Researchers from the Champalimaud Neuroscience Programme have confirmed the role of the feel-good neurotransmitter serotonin in alleviating pain by using a combination of advanced genetic and optical techniques. Their research was published in the scientific journal PLOS ONE.

The main role of serotonin is to relay information from one part of the brain to the other. It is known to be involved in a wide variety of physiological functions and behaviors. "Serotonin is a small molecule known to be implicated in a wide range of brain functions, from the control of sleep and appetite, to the regulation of complex emotional behaviors. This neurotransmitter is also popularly thought to contribute to feelings of well being and happiness, as some anti-depression medications work through increasing serotonin in the brain," said Zachary Mainen, CNP director and principal investigator of the Systems Neuroscience Lab, in a statement.

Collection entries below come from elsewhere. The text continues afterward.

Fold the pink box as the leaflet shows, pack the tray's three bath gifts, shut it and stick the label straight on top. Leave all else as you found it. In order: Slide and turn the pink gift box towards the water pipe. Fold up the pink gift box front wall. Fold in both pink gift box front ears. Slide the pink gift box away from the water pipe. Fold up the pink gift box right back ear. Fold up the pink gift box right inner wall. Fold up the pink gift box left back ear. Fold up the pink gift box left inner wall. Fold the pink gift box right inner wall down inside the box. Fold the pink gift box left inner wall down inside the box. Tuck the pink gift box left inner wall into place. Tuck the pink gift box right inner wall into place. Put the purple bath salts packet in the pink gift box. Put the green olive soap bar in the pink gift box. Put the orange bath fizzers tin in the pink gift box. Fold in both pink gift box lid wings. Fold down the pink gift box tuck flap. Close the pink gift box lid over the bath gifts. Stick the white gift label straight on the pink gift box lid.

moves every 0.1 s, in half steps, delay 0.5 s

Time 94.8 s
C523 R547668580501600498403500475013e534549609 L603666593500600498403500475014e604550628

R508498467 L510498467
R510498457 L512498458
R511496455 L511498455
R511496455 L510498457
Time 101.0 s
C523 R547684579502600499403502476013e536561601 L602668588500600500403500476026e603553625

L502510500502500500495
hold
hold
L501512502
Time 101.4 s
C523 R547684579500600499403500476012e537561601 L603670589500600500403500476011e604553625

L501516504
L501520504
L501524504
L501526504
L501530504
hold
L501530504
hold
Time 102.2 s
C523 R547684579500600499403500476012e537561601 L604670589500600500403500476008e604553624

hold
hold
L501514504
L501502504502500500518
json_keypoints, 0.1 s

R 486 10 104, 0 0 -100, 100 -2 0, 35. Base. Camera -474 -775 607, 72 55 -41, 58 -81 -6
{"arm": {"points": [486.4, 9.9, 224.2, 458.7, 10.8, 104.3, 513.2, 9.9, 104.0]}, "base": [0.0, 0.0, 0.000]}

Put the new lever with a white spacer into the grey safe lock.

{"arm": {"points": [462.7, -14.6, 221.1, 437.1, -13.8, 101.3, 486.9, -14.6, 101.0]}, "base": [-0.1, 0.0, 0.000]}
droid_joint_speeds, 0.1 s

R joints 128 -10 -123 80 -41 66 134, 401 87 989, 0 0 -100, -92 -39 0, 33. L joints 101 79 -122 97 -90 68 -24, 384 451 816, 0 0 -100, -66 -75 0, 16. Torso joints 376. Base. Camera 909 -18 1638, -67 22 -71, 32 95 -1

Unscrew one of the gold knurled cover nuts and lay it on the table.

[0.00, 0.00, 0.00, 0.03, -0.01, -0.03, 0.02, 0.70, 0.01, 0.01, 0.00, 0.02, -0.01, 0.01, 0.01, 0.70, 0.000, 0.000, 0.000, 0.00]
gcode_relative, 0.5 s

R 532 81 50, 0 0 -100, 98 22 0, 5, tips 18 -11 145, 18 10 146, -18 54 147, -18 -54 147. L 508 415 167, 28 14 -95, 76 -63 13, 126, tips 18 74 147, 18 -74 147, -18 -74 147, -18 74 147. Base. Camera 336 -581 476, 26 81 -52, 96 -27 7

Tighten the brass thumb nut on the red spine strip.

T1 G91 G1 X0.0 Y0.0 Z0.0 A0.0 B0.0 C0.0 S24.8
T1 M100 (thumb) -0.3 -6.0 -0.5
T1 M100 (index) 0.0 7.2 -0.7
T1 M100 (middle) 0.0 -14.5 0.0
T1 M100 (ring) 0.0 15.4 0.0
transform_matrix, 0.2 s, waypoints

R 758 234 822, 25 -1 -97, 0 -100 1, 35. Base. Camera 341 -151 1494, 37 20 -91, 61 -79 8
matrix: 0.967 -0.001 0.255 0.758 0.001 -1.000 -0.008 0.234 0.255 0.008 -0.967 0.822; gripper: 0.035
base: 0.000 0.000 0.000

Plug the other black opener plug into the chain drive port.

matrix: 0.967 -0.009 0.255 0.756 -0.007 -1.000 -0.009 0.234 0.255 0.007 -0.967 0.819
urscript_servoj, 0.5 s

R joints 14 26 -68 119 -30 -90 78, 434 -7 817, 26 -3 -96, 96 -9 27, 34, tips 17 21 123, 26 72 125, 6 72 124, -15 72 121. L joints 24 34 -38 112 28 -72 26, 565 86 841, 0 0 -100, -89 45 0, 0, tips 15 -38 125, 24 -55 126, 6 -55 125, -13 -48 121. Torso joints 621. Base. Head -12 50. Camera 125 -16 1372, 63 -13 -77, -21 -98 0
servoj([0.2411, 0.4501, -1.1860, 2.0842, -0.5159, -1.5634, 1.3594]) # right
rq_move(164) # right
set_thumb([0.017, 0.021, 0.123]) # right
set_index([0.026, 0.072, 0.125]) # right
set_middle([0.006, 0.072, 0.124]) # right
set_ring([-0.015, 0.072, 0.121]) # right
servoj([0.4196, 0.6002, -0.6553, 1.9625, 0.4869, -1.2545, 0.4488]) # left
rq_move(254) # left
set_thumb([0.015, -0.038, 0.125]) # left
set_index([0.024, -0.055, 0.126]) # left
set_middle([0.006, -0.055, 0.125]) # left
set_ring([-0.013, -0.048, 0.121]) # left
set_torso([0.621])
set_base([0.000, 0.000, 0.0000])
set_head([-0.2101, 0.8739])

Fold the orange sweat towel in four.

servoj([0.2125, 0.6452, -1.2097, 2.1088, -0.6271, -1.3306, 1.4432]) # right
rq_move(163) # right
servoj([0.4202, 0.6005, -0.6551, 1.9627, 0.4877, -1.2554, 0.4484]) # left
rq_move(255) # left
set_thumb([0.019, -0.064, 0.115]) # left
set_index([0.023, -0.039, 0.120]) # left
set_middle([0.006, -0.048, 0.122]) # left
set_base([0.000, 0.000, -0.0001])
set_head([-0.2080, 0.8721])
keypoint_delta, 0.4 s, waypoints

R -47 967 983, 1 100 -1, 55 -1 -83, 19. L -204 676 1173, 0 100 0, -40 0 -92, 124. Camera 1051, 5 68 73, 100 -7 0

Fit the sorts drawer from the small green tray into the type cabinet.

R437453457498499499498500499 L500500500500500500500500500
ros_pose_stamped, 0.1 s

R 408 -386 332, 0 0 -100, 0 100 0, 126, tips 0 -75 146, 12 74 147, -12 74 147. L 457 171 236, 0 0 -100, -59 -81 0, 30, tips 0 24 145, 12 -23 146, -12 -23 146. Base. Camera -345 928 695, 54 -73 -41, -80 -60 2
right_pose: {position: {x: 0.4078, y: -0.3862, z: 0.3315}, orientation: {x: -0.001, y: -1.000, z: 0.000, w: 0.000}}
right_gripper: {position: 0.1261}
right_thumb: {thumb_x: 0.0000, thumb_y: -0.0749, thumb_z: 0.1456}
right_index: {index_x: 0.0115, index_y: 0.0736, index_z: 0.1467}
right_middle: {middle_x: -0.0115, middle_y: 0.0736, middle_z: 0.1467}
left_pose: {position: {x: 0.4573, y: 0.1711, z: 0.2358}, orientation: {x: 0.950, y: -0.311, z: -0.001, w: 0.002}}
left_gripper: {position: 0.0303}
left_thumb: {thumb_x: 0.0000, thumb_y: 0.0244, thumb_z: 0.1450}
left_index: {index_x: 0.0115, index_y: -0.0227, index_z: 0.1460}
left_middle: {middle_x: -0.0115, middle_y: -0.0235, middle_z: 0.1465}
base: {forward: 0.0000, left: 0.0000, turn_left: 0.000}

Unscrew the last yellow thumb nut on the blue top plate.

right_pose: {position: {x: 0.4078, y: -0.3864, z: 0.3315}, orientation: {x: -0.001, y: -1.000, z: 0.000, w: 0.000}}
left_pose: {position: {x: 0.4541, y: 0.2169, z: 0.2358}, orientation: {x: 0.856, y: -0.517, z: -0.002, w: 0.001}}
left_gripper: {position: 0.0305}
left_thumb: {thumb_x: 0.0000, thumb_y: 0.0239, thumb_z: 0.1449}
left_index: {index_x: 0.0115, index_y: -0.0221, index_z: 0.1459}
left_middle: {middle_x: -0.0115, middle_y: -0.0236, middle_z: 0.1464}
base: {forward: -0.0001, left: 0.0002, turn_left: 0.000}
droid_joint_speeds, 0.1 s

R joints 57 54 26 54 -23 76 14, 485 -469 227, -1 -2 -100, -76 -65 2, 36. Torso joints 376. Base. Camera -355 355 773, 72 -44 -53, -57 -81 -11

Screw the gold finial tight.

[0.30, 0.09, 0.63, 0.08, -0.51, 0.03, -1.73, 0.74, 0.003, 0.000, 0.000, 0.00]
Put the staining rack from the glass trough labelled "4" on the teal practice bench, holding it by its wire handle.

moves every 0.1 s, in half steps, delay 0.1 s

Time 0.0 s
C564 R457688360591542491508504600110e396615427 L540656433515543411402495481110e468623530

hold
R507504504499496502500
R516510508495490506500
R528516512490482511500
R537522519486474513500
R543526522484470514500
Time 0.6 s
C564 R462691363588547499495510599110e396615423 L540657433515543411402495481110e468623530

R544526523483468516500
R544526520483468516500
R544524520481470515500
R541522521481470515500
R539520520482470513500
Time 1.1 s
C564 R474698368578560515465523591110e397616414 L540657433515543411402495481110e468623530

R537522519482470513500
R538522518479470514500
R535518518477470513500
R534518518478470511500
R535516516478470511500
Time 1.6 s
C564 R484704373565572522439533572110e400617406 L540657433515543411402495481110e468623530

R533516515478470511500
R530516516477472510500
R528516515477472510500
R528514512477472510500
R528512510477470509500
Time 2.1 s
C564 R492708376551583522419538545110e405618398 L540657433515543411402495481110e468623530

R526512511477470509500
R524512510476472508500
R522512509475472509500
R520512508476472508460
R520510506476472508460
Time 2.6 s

While serotonin is widely researched, it still challenging to research due to its location in the brain. The cells that produce serotonin are located in a specialized group of cells called the dorsal raphe nucleus (DRN), which are located deep in the brain. "In addition, other cells that produce and release different molecules are also present in the DRN, which means that general stimulation of the area may result in the release of other molecules besides serotonin," Mainen said. DRN is also strongly associated with brain dysfunction and disorders like Alzheimer’s.

So, to overcome these limitations and to better understand serotonin’s functions, the researchers used optogenetics — a method that uses light and genetics to manipulate neural activity. The use of light-sensitive ion channels helps to target specific neurons with extreme precision. It has been successfully used in many areas of neuroscience, from studying the mechanisms of antidepressants to understanding physiological processes like breathing.

In the current study, the researchers used genetic techniques to express a light-sensitive protein in the serotonin-producing cells of mice. When the researchers shone light on these cells, the cells released serotonin. As expected, their experiment showed the positive effects of serotonin. Mice that were stimulated to release serotonin showed a significantly decreased sensitivity to pain compared to mice in the control group.

"We devoted substantial efforts to optimizing light activation of serotonin-producing cells," Mainen said. "Overall, these results provide a new level of evidence on the importance of serotonin in gating the influence of sensory inputs to behavioral outputs, a key physiological role that will help define large-scale theories of serotonin function. Moreover, it has possible implications for better understanding chronic pain treatment."